Dare you to ask for feedback on how your kids see you as a parent. You might learn something valuable that could change the family dynamic.

“Let go…and let God”,


Hope you will join Nina Roesner as she provides insight on marriage and Leah Heffner as she blogs to wives with little people as we go through The Respect Dare together.

Dare 5 – The Respect Dare – Is My Mouth in Check?

Karissa went into the guest bedroom, tears welling up within her. “Why did I even come? I love her, but I hate being around her!” she thought to herself. “Why is it that I can graduate from college with honors, go to work every day and get accolades for a job well done, be up for a promotion at the age of 24, and then come home and feel like I can’t do anything right? I’ve been here less than 15 minutes!” Dread for the coming week welled up within her. “I wish I had just stayed home.”

While Karissa was in the bedroom unpacking, her mom was busy in the kitchen in the kitchen fixing lunch. “A whole week with Karissa to myself!” she felt as light as a feather. “I get her all to myself.”

Karissa pulled herself together hoping her mom wouldn’t notice the tears. “Brace yourself!” she warned. “Just let her words go in one ear and out the other.

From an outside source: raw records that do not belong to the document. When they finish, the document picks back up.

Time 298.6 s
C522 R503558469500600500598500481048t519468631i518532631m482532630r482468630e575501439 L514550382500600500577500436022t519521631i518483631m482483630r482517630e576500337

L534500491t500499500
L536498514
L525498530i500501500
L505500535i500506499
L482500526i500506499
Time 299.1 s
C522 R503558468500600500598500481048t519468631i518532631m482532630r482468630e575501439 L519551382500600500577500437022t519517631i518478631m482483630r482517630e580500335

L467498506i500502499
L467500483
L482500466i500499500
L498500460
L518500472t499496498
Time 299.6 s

Nothing she says can hurt me.”

As Karissa entered the kitchen her mother grabbed her and hugged her. “I’m so glad you are here! Sit, let’s eat! You need to put some meat on those bones, dear. You’ve lost too much weight!”

“Just busy I guess.”

“You’ve got your hair different. I like it, but you know I really like it shorter. You should cut about an inch off so way people will see your face better.”

“I like it this way, Mom. I get a lot of compliments on it.”

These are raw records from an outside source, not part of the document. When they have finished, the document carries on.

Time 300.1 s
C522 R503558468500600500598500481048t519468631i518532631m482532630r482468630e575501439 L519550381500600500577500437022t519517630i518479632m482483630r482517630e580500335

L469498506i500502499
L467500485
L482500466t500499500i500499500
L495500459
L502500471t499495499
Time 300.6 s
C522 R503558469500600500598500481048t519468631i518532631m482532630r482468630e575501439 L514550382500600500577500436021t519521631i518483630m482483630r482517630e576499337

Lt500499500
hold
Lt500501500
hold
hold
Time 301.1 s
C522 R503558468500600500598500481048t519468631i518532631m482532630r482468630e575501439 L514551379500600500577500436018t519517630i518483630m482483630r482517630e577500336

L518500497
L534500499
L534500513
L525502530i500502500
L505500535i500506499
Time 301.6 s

“So, Karissa, are you dating anyone yet? I know you want children someday.”

“No, Mom. No future husband in the wings. I’m sure he’ll show up when he is supposed to and I think I’ve got a few years left on my biological clock for children.”

“What about that guy, Dan, you were dating. I really liked him. You should see if he still has any interest.”

“He’s married now, Mom.”

“I knew you shouldn’t have let him get away.”

And on and on the conversation droned.

By bedtime, Karissa was ready for seclusion from her mother’s words. “Lord, I know Mom doesn’t say things with a malicious intent. It is as if she doesn’t even think about the way her words affect other people. Help me to not be so sensitive. Help me to just enjoy her.”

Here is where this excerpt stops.